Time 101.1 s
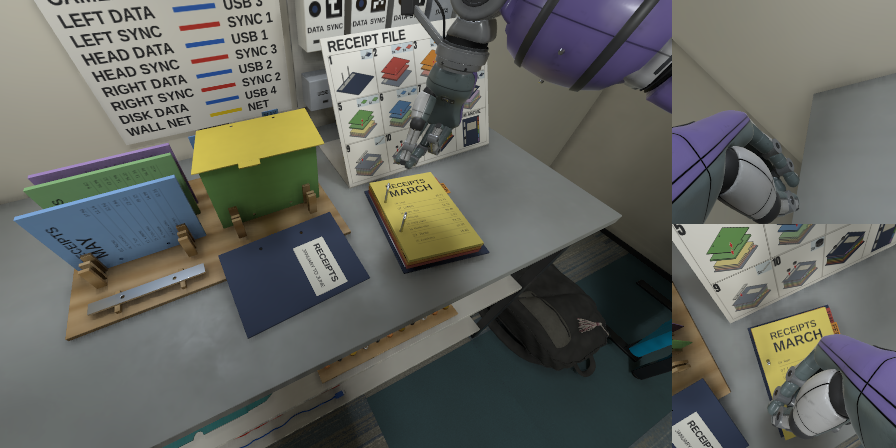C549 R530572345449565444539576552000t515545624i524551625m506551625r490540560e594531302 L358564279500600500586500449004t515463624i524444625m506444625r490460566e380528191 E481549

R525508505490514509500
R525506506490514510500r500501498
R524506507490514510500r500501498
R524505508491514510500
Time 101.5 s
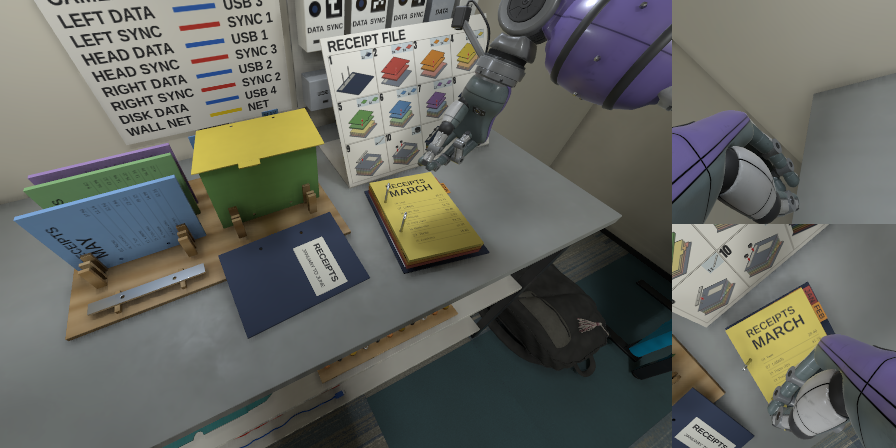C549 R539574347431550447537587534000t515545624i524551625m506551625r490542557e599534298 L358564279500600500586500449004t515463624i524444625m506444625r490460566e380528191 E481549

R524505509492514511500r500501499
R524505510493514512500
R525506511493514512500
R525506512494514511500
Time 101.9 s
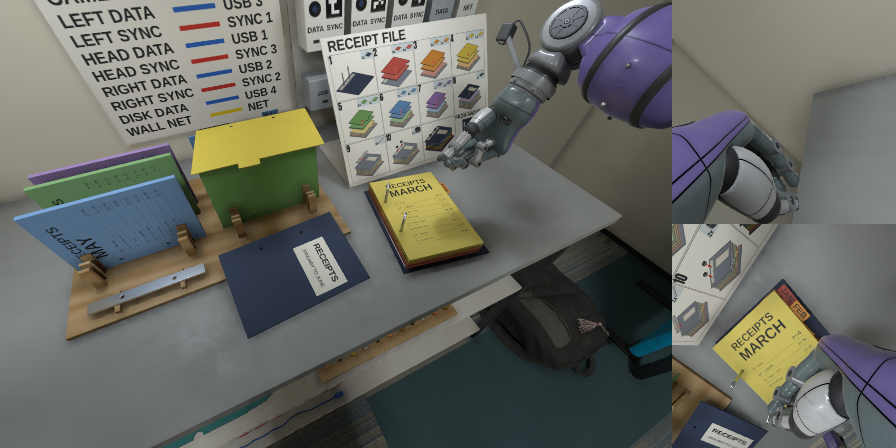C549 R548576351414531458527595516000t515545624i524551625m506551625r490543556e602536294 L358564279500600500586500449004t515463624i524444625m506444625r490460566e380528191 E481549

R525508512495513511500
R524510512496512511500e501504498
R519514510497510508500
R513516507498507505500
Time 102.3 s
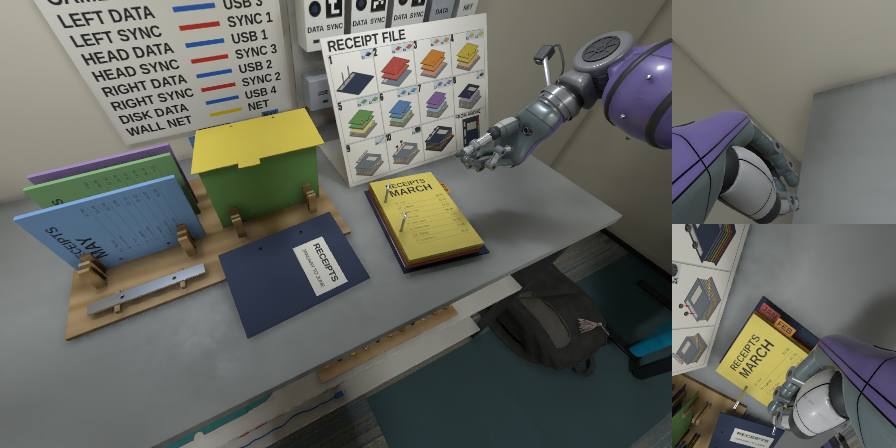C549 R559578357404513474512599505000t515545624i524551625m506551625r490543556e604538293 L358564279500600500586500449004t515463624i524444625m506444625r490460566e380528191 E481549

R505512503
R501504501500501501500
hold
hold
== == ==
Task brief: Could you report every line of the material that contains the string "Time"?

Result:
Time 101.1 s
Time 101.5 s
Time 101.9 s
Time 102.3 s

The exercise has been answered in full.